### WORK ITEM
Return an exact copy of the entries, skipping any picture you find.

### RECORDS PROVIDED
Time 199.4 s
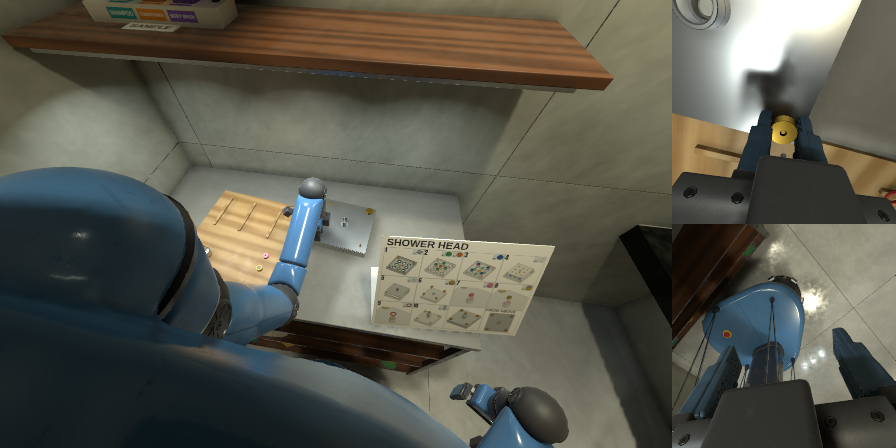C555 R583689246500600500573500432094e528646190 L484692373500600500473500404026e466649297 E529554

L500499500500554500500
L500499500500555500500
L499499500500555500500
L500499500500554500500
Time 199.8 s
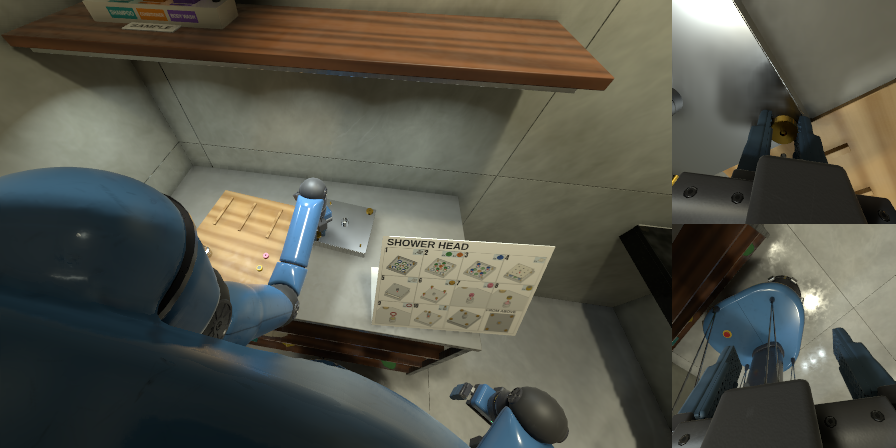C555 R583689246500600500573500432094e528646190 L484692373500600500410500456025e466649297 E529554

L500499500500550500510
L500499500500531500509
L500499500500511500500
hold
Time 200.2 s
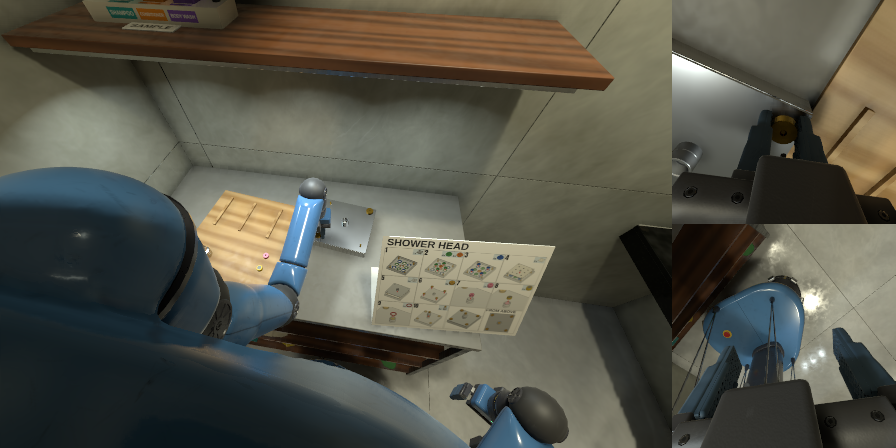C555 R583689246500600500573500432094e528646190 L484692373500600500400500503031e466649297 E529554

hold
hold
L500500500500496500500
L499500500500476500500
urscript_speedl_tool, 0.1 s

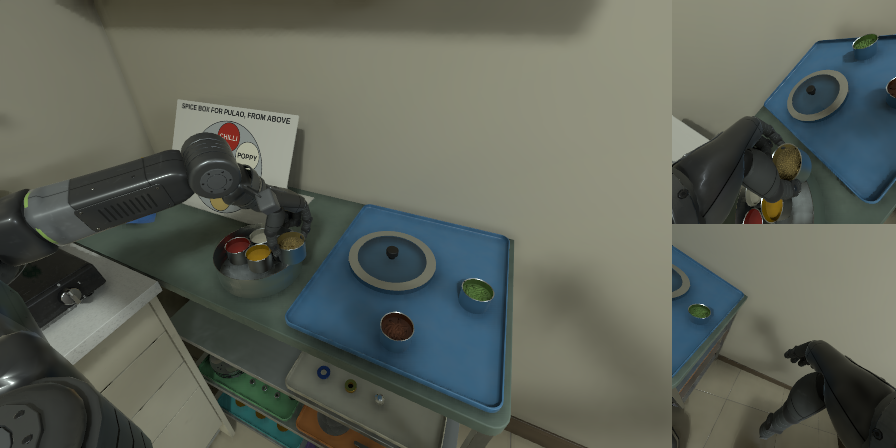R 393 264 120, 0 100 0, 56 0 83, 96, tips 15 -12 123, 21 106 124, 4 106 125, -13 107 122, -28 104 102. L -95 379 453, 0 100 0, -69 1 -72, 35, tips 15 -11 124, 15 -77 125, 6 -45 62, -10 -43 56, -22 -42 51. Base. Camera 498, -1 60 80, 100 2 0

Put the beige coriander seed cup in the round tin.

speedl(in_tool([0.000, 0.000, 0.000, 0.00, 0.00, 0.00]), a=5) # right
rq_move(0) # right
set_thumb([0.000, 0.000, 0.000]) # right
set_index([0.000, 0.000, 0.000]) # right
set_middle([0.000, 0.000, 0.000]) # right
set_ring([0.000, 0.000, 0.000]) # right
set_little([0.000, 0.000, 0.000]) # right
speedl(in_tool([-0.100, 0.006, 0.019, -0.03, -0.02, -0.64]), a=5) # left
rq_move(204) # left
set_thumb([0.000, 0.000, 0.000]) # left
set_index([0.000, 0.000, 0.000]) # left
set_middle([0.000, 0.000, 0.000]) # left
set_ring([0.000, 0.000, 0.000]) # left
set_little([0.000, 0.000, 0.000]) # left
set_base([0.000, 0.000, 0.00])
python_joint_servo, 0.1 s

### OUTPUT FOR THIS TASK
Time 199.4 s
C555 R583689246500600500573500432094e528646190 L484692373500600500473500404026e466649297 E529554

L500499500500554500500
L500499500500555500500
L499499500500555500500
L500499500500554500500
Time 199.8 s
C555 R583689246500600500573500432094e528646190 L484692373500600500410500456025e466649297 E529554

L500499500500550500510
L500499500500531500509
L500499500500511500500
hold
Time 200.2 s
C555 R583689246500600500573500432094e528646190 L484692373500600500400500503031e466649297 E529554

hold
hold
L500500500500496500500
L499500500500476500500
urscript_speedl_tool, 0.1 s

R 393 264 120, 0 100 0, 56 0 83, 96, tips 15 -12 123, 21 106 124, 4 106 125, -13 107 122, -28 104 102. L -95 379 453, 0 100 0, -69 1 -72, 35, tips 15 -11 124, 15 -77 125, 6 -45 62, -10 -43 56, -22 -42 51. Base. Camera 498, -1 60 80, 100 2 0

Put the beige coriander seed cup in the round tin.

speedl(in_tool([0.000, 0.000, 0.000, 0.00, 0.00, 0.00]), a=5) # right
rq_move(0) # right
set_thumb([0.000, 0.000, 0.000]) # right
set_index([0.000, 0.000, 0.000]) # right
set_middle([0.000, 0.000, 0.000]) # right
set_ring([0.000, 0.000, 0.000]) # right
set_little([0.000, 0.000, 0.000]) # right
speedl(in_tool([-0.100, 0.006, 0.019, -0.03, -0.02, -0.64]), a=5) # left
rq_move(204) # left
set_thumb([0.000, 0.000, 0.000]) # left
set_index([0.000, 0.000, 0.000]) # left
set_middle([0.000, 0.000, 0.000]) # left
set_ring([0.000, 0.000, 0.000]) # left
set_little([0.000, 0.000, 0.000]) # left
set_base([0.000, 0.000, 0.00])
python_joint_servo, 0.1 s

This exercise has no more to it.